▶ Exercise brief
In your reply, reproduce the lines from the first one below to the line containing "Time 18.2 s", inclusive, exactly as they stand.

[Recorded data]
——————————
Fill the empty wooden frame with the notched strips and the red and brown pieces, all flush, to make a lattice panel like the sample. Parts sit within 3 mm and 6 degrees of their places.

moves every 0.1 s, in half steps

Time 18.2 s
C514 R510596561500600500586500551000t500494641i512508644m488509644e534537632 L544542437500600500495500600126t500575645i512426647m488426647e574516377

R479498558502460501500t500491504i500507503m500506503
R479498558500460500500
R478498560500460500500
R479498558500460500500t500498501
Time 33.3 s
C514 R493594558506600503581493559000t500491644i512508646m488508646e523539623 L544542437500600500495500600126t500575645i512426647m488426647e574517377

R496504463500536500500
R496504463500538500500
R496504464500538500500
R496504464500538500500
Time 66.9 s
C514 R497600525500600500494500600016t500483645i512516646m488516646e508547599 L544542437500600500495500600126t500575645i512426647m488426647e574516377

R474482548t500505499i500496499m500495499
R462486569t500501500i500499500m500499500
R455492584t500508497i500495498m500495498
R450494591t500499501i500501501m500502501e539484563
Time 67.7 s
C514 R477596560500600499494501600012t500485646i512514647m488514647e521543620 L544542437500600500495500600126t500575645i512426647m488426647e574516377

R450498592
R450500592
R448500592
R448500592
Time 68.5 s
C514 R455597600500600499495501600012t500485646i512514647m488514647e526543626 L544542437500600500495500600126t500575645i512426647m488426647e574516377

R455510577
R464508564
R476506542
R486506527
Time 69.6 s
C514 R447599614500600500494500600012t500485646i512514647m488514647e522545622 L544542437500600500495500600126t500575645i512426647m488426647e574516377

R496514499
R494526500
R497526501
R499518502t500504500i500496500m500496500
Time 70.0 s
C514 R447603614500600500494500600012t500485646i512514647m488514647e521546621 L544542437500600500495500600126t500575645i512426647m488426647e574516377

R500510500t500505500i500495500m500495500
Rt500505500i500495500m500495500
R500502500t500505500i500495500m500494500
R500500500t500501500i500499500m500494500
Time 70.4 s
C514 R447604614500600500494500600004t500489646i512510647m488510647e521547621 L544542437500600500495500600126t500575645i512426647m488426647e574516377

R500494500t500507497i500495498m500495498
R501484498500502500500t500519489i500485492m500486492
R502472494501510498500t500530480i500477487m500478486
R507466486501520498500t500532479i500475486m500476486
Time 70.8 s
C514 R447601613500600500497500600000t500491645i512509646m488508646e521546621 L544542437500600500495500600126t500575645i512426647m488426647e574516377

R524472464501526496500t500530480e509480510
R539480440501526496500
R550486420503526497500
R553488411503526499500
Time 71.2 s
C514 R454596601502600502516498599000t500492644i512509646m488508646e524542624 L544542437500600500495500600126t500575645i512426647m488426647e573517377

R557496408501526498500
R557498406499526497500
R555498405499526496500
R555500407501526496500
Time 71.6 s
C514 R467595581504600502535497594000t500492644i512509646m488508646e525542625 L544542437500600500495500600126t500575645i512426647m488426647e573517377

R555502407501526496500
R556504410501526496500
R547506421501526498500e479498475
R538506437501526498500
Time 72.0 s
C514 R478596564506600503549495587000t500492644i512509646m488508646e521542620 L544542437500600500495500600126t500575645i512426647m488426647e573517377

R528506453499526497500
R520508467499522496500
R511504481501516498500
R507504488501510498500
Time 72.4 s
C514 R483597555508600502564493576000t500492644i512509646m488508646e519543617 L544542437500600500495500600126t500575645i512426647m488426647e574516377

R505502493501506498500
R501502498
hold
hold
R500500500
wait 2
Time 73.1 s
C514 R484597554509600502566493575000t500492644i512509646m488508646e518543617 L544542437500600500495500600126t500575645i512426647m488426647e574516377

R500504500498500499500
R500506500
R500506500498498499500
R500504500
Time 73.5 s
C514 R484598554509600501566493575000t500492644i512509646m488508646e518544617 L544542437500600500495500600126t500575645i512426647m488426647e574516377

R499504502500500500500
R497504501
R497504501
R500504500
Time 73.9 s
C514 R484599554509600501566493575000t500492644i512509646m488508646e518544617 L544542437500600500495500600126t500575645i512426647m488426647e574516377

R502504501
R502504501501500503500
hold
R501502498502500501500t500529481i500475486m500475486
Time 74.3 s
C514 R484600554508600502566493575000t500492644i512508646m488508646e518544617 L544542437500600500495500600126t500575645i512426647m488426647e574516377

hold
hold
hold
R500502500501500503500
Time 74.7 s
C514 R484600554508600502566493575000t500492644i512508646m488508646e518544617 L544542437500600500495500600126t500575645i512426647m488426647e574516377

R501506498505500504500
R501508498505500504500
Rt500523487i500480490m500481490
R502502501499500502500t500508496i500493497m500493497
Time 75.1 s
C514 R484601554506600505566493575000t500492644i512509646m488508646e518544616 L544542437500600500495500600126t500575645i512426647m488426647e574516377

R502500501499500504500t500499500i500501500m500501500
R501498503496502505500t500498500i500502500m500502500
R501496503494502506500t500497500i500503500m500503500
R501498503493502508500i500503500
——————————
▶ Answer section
Fill the empty wooden frame with the notched strips and the red and brown pieces, all flush, to make a lattice panel like the sample. Parts sit within 3 mm and 6 degrees of their places.

moves every 0.1 s, in half steps

Time 18.2 s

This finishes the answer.